Extract text from various document formats without any AI provider:

```python
from docuglean import (
    parse_docx,
    parse_pptx,
    parse_spreadsheet,
    parse_pdf,
    parse_csv,
    parse_document_local
)

# Parse DOCX files (returns HTML, Markdown, and raw text)
result = await parse_docx("./document.docx")
print(result["html"])      # HTML output
print(result["markdown"])  # Markdown output
print(result["raw_text"])  # Plain text
print(result["text"])      # Same as markdown

# Parse PPTX files
result = await parse_pptx("./presentation.pptx")
print(result["text"])

# Parse spreadsheets (XLSX, XLS)
result = await parse_spreadsheet("./data.xlsx")
print(result["text"])

# Parse CSV/TSV files
result = await parse_csv("./data.csv")
print(result["text"])
print(result["rows"])      # List of row dictionaries
print(result["columns"])   # List of column names

# Parse PDF files
result = await parse_pdf("./document.pdf")
print(result["text"])

# Auto-detect format and parse
result = await parse_document_local("./document.docx")
print(result["text"])
```

### Supported Document Formats

- **Word Documents**: DOC, DOCX
- **Presentations**: PPT, PPTX
- **Spreadsheets**: XLSX, XLS
- **Delimited Files**: CSV, TSV
- **PDFs**: PDF

All parsers return dictionaries with extracted content.
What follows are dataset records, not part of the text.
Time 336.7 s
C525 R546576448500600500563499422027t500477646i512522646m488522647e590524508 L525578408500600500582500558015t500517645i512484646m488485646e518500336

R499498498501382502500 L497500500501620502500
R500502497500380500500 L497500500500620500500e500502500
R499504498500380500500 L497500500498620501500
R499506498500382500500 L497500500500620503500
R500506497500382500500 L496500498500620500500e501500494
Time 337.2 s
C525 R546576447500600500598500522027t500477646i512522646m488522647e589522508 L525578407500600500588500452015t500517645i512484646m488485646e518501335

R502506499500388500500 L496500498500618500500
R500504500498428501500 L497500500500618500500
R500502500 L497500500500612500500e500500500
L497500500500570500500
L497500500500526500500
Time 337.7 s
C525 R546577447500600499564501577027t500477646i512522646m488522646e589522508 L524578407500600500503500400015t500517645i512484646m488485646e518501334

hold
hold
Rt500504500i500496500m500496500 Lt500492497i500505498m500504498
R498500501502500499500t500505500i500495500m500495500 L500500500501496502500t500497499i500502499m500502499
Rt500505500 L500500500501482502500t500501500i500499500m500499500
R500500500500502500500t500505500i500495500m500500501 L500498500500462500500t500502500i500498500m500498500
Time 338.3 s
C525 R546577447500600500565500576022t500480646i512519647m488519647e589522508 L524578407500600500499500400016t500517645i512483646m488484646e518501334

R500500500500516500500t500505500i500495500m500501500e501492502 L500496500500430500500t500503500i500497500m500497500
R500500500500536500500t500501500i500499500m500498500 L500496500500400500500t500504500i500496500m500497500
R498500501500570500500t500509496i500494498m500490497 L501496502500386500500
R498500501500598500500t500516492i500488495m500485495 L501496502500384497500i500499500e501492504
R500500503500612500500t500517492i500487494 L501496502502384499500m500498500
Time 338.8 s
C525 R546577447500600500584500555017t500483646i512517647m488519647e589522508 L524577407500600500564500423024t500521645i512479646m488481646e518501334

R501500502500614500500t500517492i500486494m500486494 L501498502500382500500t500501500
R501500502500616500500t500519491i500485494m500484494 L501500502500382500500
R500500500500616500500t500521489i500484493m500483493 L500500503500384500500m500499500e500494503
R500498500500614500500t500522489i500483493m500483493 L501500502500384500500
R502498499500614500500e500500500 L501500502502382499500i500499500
The specific keys depend on the format:
- DOCX: `html`, `markdown`, `raw_text`, `text`
- PPTX/XLSX/PDF: `text`
- CSV/TSV: `text`, `rows`, `columns`

## Development

### Setup

```bash
# Install with UV
uv sync
```

### Testing

```bash
# Run all tests
uv run pytest tests/ -v

# Run specific test files
uv run pytest tests/test_basic.py -v                    # Basic tests only
uv run pytest tests/test_ocr.py tests/test_extract.py -v  # Mistral tests (requires MISTRAL_API_KEY)
uv run pytest tests/test_openai.py -v                   # OpenAI tests (requires OPENAI_API_KEY)

# Run with output (shows print statements)
uv run pytest tests/ -v -s

# Run specific test function
uv run pytest tests/test_openai.py::test_openai_extract_unstructured_pdf -v -s

# Set API keys for real testing
export MISTRAL_API_KEY=your_mistral_key_here
export OPENAI_API_KEY=your_openai_key_here
export GEMINI_API_KEY=your_gemini_key_here
uv run pytest tests/ -v -s
```

### Code Quality

```bash
# Run linting and type checking
uv run ruff check src/ tests/

# Fix linting issues automatically
uv run ruff check src/ tests/ --fix

# Format code
uv run ruff format src/ tests/
```

## License

Apache 2.0 - see the [LICENSE](LICENSE) file for details.